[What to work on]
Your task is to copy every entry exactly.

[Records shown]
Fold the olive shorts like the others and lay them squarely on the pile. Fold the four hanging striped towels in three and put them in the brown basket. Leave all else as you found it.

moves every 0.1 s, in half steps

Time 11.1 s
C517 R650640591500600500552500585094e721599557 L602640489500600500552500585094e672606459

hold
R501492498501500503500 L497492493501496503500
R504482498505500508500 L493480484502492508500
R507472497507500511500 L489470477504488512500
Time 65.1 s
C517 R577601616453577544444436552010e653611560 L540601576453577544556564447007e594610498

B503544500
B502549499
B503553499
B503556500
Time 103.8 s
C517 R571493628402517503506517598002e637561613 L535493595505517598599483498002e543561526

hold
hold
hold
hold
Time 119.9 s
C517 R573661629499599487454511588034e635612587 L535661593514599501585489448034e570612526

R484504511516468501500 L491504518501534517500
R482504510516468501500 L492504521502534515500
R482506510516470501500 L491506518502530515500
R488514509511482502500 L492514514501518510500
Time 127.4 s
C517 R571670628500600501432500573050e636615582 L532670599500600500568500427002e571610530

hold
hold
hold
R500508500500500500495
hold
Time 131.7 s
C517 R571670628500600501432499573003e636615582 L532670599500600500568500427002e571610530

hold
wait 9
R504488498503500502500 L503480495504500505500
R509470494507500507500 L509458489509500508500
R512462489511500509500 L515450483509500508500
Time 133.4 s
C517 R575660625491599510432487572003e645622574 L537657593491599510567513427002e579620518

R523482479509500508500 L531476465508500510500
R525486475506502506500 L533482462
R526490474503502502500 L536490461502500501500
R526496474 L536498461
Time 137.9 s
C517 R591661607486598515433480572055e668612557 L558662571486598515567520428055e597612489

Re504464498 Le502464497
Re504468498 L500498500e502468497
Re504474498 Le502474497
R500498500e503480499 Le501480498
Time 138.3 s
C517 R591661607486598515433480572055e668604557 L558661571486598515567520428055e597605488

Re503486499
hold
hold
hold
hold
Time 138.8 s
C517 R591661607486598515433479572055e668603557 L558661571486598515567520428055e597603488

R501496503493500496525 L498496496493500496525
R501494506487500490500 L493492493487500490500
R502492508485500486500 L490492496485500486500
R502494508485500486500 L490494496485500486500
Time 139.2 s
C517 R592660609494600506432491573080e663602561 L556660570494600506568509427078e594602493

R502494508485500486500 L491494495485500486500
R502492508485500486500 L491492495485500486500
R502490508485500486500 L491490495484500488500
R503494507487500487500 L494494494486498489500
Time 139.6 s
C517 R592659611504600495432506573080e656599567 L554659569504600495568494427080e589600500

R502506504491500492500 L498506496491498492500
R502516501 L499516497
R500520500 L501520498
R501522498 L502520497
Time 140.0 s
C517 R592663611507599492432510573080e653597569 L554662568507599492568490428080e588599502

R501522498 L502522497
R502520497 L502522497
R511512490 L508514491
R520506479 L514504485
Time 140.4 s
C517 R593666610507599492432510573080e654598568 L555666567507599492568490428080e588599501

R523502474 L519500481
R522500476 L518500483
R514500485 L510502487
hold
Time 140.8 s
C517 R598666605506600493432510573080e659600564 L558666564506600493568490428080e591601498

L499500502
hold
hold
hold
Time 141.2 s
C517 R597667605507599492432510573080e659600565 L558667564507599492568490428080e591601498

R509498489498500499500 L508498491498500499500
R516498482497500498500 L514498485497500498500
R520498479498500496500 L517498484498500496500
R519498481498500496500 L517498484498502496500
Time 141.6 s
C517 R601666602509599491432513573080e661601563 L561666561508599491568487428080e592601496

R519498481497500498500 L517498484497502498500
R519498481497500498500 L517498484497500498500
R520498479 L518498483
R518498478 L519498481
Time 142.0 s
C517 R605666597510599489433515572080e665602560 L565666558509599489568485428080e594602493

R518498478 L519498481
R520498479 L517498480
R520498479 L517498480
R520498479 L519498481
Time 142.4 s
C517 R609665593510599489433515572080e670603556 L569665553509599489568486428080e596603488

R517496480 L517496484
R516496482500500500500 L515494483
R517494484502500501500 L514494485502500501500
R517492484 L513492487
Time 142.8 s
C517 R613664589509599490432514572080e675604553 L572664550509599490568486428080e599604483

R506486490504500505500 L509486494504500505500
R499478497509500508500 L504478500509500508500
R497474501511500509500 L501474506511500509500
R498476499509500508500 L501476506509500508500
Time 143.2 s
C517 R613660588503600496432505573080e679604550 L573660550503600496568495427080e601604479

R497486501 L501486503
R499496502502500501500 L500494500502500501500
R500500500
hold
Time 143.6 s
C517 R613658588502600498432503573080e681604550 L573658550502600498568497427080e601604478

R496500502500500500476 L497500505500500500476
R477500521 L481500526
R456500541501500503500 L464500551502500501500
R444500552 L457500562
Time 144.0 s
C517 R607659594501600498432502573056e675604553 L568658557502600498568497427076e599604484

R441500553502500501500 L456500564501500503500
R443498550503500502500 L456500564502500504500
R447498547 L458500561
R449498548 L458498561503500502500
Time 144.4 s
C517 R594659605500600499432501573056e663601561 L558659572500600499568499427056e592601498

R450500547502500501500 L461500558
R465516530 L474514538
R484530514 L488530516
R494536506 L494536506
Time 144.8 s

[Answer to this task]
Fold the olive shorts like the others and lay them squarely on the pile. Fold the four hanging striped towels in three and put them in the brown basket. Leave all else as you found it.

moves every 0.1 s, in half steps

Time 11.1 s
C517 R650640591500600500552500585094e721599557 L602640489500600500552500585094e672606459

hold
R501492498501500503500 L497492493501496503500
R504482498505500508500 L493480484502492508500
R507472497507500511500 L489470477504488512500
Time 65.1 s
C517 R577601616453577544444436552010e653611560 L540601576453577544556564447007e594610498

B503544500
B502549499
B503553499
B503556500
Time 103.8 s
C517 R571493628402517503506517598002e637561613 L535493595505517598599483498002e543561526

hold
hold
hold
hold
Time 119.9 s
C517 R573661629499599487454511588034e635612587 L535661593514599501585489448034e570612526

R484504511516468501500 L491504518501534517500
R482504510516468501500 L492504521502534515500
R482506510516470501500 L491506518502530515500
R488514509511482502500 L492514514501518510500
Time 127.4 s
C517 R571670628500600501432500573050e636615582 L532670599500600500568500427002e571610530

hold
hold
hold
R500508500500500500495
hold
Time 131.7 s
C517 R571670628500600501432499573003e636615582 L532670599500600500568500427002e571610530

hold
wait 9
R504488498503500502500 L503480495504500505500
R509470494507500507500 L509458489509500508500
R512462489511500509500 L515450483509500508500
Time 133.4 s
C517 R575660625491599510432487572003e645622574 L537657593491599510567513427002e579620518

R523482479509500508500 L531476465508500510500
R525486475506502506500 L533482462
R526490474503502502500 L536490461502500501500
R526496474 L536498461
Time 137.9 s
C517 R591661607486598515433480572055e668612557 L558662571486598515567520428055e597612489

Re504464498 Le502464497
Re504468498 L500498500e502468497
Re504474498 Le502474497
R500498500e503480499 Le501480498
Time 138.3 s
C517 R591661607486598515433480572055e668604557 L558661571486598515567520428055e597605488

Re503486499
hold
hold
hold
hold
Time 138.8 s
C517 R591661607486598515433479572055e668603557 L558661571486598515567520428055e597603488

R501496503493500496525 L498496496493500496525
R501494506487500490500 L493492493487500490500
R502492508485500486500 L490492496485500486500
R502494508485500486500 L490494496485500486500
Time 139.2 s
C517 R592660609494600506432491573080e663602561 L556660570494600506568509427078e594602493

R502494508485500486500 L491494495485500486500
R502492508485500486500 L491492495485500486500
R502490508485500486500 L491490495484500488500
R503494507487500487500 L494494494486498489500
Time 139.6 s
C517 R592659611504600495432506573080e656599567 L554659569504600495568494427080e589600500

R502506504491500492500 L498506496491498492500
R502516501 L499516497
R500520500 L501520498
R501522498 L502520497
Time 140.0 s
C517 R592663611507599492432510573080e653597569 L554662568507599492568490428080e588599502

R501522498 L502522497
R502520497 L502522497
R511512490 L508514491
R520506479 L514504485
Time 140.4 s
C517 R593666610507599492432510573080e654598568 L555666567507599492568490428080e588599501

R523502474 L519500481
R522500476 L518500483
R514500485 L510502487
hold
Time 140.8 s
C517 R598666605506600493432510573080e659600564 L558666564506600493568490428080e591601498

L499500502
hold
hold
hold
Time 141.2 s
C517 R597667605507599492432510573080e659600565 L558667564507599492568490428080e591601498

R509498489498500499500 L508498491498500499500
R516498482497500498500 L514498485497500498500
R520498479498500496500 L517498484498500496500
R519498481498500496500 L517498484498502496500
Time 141.6 s
C517 R601666602509599491432513573080e661601563 L561666561508599491568487428080e592601496

R519498481497500498500 L517498484497502498500
R519498481497500498500 L517498484497500498500
R520498479 L518498483
R518498478 L519498481
Time 142.0 s
C517 R605666597510599489433515572080e665602560 L565666558509599489568485428080e594602493

R518498478 L519498481
R520498479 L517498480
R520498479 L517498480
R520498479 L519498481
Time 142.4 s
C517 R609665593510599489433515572080e670603556 L569665553509599489568486428080e596603488

R517496480 L517496484
R516496482500500500500 L515494483
R517494484502500501500 L514494485502500501500
R517492484 L513492487
Time 142.8 s
C517 R613664589509599490432514572080e675604553 L572664550509599490568486428080e599604483

R506486490504500505500 L509486494504500505500
R499478497509500508500 L504478500509500508500
R497474501511500509500 L501474506511500509500
R498476499509500508500 L501476506509500508500
Time 143.2 s
C517 R613660588503600496432505573080e679604550 L573660550503600496568495427080e601604479

R497486501 L501486503
R499496502502500501500 L500494500502500501500
R500500500
hold
Time 143.6 s
C517 R613658588502600498432503573080e681604550 L573658550502600498568497427080e601604478

R496500502500500500476 L497500505500500500476
R477500521 L481500526
R456500541501500503500 L464500551502500501500
R444500552 L457500562
Time 144.0 s
C517 R607659594501600498432502573056e675604553 L568658557502600498568497427076e599604484

R441500553502500501500 L456500564501500503500
R443498550503500502500 L456500564502500504500
R447498547 L458500561
R449498548 L458498561503500502500
Time 144.4 s
C517 R594659605500600499432501573056e663601561 L558659572500600499568499427056e592601498

R450500547502500501500 L461500558
R465516530 L474514538
R484530514 L488530516
R494536506 L494536506
Time 144.8 s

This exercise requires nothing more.